At the bottom of this lies a struggle by workers to make ends meet with their current wages and who can blame them?
Forget for a moment whether the farmers at De Doorns complied with the minimum wage determined by the Minister of Labour. The question is who can survive under the current economic circumstances on R70 per day? Then we do not even speak about the 25% unemployed who live far below the breadline.
…the income differential between workers and bosses is simply too large…
At the recent De Doorns strike one of the workers commented that the farmer should not claim that he does not have money for paying his workers a living wage when he recently bought himself a new vehicle and visits his beach house every weekend. I think the crux of the matter is that the income differential between workers and bosses simply is too large.

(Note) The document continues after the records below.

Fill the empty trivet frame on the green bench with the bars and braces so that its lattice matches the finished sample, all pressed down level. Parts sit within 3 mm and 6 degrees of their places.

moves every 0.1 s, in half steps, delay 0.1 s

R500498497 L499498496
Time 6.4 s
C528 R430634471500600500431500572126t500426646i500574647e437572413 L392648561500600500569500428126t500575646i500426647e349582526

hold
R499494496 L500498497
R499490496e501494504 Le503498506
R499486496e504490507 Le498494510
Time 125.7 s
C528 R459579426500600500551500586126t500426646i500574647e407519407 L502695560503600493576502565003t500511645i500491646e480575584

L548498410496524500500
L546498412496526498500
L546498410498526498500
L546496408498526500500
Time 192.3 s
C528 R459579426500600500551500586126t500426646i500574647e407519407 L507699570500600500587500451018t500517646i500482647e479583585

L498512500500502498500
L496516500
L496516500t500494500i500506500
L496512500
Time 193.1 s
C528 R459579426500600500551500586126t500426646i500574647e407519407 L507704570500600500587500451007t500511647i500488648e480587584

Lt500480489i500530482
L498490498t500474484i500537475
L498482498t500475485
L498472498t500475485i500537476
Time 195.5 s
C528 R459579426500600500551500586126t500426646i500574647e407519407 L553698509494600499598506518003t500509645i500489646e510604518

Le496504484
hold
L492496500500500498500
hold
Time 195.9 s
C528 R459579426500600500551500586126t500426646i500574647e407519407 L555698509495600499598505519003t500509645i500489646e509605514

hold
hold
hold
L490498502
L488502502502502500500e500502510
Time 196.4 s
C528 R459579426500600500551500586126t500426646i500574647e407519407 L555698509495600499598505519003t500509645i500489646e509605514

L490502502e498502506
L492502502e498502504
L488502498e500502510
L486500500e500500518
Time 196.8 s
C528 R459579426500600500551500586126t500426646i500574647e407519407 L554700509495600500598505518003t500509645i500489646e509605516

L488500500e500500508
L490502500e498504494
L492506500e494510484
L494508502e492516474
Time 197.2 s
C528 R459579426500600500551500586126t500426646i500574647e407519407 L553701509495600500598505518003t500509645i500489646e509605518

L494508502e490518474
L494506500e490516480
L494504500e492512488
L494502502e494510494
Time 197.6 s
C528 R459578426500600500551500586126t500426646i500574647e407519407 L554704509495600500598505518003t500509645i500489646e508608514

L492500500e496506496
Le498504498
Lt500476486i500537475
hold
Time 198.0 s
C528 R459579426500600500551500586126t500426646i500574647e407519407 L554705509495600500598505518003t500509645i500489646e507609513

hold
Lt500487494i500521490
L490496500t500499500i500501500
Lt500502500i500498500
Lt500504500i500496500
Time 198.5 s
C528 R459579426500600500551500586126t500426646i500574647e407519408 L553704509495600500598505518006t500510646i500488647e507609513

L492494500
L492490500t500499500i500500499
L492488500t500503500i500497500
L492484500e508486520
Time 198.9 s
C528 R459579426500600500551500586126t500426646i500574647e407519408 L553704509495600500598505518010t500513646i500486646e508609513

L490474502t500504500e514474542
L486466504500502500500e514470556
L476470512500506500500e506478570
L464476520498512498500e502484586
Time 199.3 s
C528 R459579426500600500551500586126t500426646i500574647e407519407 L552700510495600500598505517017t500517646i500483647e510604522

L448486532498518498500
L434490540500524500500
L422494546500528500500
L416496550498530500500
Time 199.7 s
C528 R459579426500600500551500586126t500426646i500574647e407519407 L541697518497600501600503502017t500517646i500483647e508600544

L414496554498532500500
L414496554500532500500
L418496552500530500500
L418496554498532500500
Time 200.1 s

Compensation for senior executives, especially CEOs, has climbed to levels that strike many as excessive under almost any circumstances. The general conclusion is that the rich get richer, the poor are increasing in number, the upper middle class is having trouble staying even, while the lower middle classes and working classes are losing ground.
The common motivation for the relatively high executive pay is that supply and demand determines the market price to attract and retain top talent. Some business leaders claim that you cannot pay a good executive too much. Successful CEOs are often very influential. This influence does not come cheap and organisations are willing to offer generous salary packages because of the investor confidence these CEOs bring along with them. Unfortunately paying these inflated pay packages do not come with a guarantee that a reputable CEO’s strategies will be successful.
Considering the body of research available and public opinion here are some of the interesting findings:
- Results of a review of the descriptive evidence for the operation of boards and two empirical studies suggest that social influence may be responsible for significant increments in CEO compensation beyond what economic theories predict. Generous pay awards, bearing only a weak connection to corporate performance, are explained in the context of the social psychology of the boardroom
- The high income differential between executives and lower level workers at the same company lead to a sense of unfairness which lowers their morale and loyalty. This has a detrimental or counter-productive effect on the morale of the employees.
- Executive incentives have over-emphasised short-term performance, encouraged excessive risk-taking, and failed to penalise poor performance.
- In a survey conducted by Adcorp it was found that chief executives’ remuneration is not justified by several appropriate metrics, including (but most importantly) profitability.
- Strikes in the petroleum and coal sectors, indicated that the excessive increases awarded to executive directors and heads of the relevant companies caused a serious breach of trust between employees and management.
- Some executives do earn obscene amounts of money by any standard and the yawning chasm between the pay of company directors and the lowest-paid workers is too wide for comfort in a society where so many are unemployed and struggling to survive.
- After reviewing empirical research, the International Labour Organisation concluded that there is little or no evidence of a relationship between executive pay and company performance.
- The ethics of the growing differentials are rarely addressed in the literature on compensation. It is mooted that the lack of ethical scrutiny affects staff morale and performance by non-managerial employees adversely.
- There would appear to be no evidence to suggest that the growing gap between the pay of executives and that of the average employee generates long-term enterprise value.
- A combination of shareholder impotence, director self-interest and CEO domination has rendered many board directors favourably disposed – if not beholden – to overpay their corporation’s CEO at the expense of the stakeholders.
- Wealth and inequality awaken justice concerns. Substantial gaps between what people think is just and what they see around them generate judgments of injustice, setting in motion a train of negative consequences for individuals and society.
- Executive compensation and incentives systems have been shown to be dysfunctional, misaligned and short-sighted. Greed and narrow self-interest have thrived, and risk and stewardship have been too often ignored.
…there is little or no evidence of a relationship between executive pay and company performance…
Considering the above the author shares the concern of the remuneration ghuru Drucker that the current extreme level of income inequality is not sustainable. If the moral and ethical implications of the inequality in remuneration between executive pay and average workers are ignored it has the potential for more serious social convulsion than what was experienced at Marikana and De Doorns.
Business leaders should take up the responsibility for ensuring that ethical considerations are factored into remuneration strategies for the long-term interest of all the stakeholders of the business and not only the short-term interest of executives and shareholders.